Who is there who comes close to what he was about? Hicks poses a problem because such was the force of his personality he at once demands emulation while being impossible to imitate. Who wants to watch Hicks-lite? He makes a

lot comedians today look insubstantial and far too craven to the corporate dollar. The best of those who walk in his footsteps now do so with their own distinctive swagger. In America, I think Doug Stanhope – cut from similar misanthropic cloth while also urging the virtues of hard-headed humanity - leads the pack. In the UK, American abroad Reginald D Hunter has acquired a rare moral authority from being a free-thinking, go-it-alone spirit, tackling taboos round race and sex.


 


Frankie Boyle might have the same sit-up-and-listen contempt and fearlessness but it’s too often at the service of empty cynicism. Russell Brand has been inspired by Hicks and at his fulminating best – his recent riff on McDonald’s vapid “I’m Loving It” slogan a case in point – achieves the catalytic ignition that Hicks so often managed, like potassium hitting

water. When Brand talks about higher planes of consciousness, there are clear points of comparison too. But who else except Hicks seems to have been born with such a powerful sense of mission to become the straight-talking, dumb hicks-baiting conscience of his people?


 


He said and I quote: “On December 16th, 1961 the world turned upside down and inside out, and I was born screaming at America. It was the tail end of the American Dream. Just before we lost our innocence irrevocably when the TV

eye brought the horror of our lives into our homes for all to see. I was told when I grew up I could be anything I wanted a fireman, a policeman, a doctor, even president it seemed, and for the first time in the history of mankind something new called an astronaut.
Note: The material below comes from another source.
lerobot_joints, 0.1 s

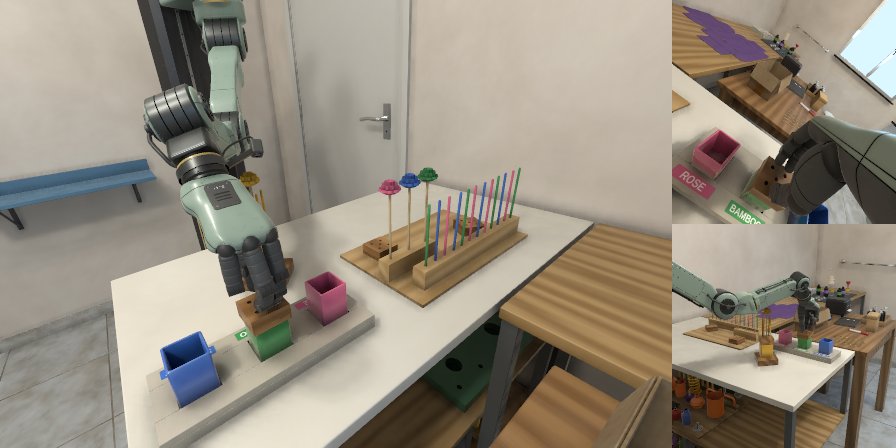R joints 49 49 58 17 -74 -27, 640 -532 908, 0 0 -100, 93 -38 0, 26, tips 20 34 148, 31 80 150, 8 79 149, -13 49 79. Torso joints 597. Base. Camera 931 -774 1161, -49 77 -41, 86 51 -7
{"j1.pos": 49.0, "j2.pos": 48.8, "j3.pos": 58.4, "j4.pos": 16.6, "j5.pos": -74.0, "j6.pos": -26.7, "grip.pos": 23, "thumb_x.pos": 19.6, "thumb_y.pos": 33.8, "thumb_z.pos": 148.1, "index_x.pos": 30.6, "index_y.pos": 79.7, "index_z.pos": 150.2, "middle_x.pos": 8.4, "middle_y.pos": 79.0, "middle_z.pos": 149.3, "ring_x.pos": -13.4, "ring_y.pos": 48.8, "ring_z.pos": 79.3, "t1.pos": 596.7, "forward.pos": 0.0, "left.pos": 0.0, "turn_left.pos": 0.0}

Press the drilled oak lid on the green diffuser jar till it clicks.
But like many kids growing up on a steady diet of westerns I always wanted to be the cowboy hero that lone voice in the wilderness fighting corruption and evil wherever I found it, and standing for freedom, truth, and justice. And in my heart of hearts I still track the remnants of that dream wherever I go in my never ending ride

into the setting sun.”


 


It’s tempting, surveying the gap his death left in modern stand-up comedy, to cry: send in the clones! Gather the comics together and force them to follow in the same fiery vein as best they can, even if it’s under artificial conditions. But we have to acknowledge his irreplaceability. Most of what he did is out there. Look at what he left, people. Study, learn, recite by heart if that suits. As the West heads deeper into the trash-can, we may well have further need of him.